Learned about web scraping and web crawling, and got familiar with libraries to obtain data. Used Scrapy to build web spiders. Learned to reformat data based on my needs from HTML code.

Tools

Trello, Scrapy, Beautiful Soup, Selenium

Soft Skills

Joined Trello to get myself on track with the tasks and my teammates, prepared a Github repo for further work.

Achievements

Set up my environment for data mining using web scraping and module tutorials (They were super helpful!) and prepared my Github environment with Sara’s repo.

Future Considerations

I would like to get more comfortable completing web scraping tasks by practicing the technical skills I learned during the first two modules.

Module 3:

Technical Skills:

Revisited web scraping skills and observed how to use collected data within different classification models.
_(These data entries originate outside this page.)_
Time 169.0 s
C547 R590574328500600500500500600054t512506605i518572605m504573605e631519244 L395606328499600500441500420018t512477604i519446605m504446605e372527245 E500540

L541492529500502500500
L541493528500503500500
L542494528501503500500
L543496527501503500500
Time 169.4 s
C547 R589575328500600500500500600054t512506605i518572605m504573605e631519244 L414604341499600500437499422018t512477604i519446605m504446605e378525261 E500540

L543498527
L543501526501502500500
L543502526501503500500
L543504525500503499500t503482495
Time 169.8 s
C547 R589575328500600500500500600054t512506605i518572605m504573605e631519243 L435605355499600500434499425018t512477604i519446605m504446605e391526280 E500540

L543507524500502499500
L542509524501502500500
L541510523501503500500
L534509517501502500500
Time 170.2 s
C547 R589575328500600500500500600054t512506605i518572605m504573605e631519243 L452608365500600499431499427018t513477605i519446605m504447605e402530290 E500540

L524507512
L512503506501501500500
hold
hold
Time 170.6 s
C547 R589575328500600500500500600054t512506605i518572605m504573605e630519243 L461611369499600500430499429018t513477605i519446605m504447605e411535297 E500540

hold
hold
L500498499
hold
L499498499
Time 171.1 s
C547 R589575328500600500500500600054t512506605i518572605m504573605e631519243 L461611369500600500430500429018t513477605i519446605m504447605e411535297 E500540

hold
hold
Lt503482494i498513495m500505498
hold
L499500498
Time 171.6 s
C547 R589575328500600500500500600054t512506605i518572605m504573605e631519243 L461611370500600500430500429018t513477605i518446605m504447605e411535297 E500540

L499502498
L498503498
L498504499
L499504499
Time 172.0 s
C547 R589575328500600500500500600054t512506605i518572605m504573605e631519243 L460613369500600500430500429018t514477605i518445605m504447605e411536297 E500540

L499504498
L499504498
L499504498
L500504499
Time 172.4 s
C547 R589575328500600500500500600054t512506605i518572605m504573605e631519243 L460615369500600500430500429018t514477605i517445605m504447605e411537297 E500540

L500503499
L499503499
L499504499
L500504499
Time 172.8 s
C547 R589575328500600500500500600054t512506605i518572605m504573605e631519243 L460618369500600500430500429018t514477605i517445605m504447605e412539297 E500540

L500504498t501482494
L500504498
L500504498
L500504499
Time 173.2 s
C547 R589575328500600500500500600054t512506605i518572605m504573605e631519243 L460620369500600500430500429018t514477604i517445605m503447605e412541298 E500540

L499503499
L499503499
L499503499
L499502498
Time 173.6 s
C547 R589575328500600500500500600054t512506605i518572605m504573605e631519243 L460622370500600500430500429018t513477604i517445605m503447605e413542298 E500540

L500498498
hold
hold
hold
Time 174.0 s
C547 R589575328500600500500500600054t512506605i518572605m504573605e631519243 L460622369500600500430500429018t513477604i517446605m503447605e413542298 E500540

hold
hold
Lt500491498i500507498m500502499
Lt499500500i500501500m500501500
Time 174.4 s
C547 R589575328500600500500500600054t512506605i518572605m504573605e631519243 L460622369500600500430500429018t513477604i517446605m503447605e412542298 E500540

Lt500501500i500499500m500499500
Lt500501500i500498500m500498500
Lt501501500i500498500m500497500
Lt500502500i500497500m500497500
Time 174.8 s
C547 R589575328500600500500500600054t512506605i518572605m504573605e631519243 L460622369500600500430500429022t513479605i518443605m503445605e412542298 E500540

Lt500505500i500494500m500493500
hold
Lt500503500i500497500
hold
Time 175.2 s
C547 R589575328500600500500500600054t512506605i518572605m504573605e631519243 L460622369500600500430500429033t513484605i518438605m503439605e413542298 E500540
Loaded data to CSV files for later analysis.

Tools:

Colab, Beautiful Soup, Selenium, Numpy

Soft skills:

Staying in contact with team members and communicating with team leads for changes in schedule.

Highlights:

I was able to load data to csv files. I learned about classification models for later use.

Achievements

Cleaning data, looking into ML terms and developing further understanding of ML.

Further considerations

I would need to work on categorizing my findings to better feed the ML algorithm and the recommender.

Module 4

Technical Skills:

Understood the principles of pretrained models such as BERT. Used the code provided to test its capabilities through simple transformers.

Tools:

Pandas, Numpy, Jupyter Notebook, Selenium

Soft skills:

Watching tutorials to better comprehend classification models, practicing our final presentation!

Highlights:

I successfully built some classification models using logistic regression and decision trees, and advanced these using BERT.

Achievements:

Comparing different methods of classification systems, testing with BERT model. Decreased the amount of data imbalance. Achieved a 85% accuracy at most!

Further considerations:

Use cross validation to improve the accuracy of data collected. Look into Flask to turn this into a web app.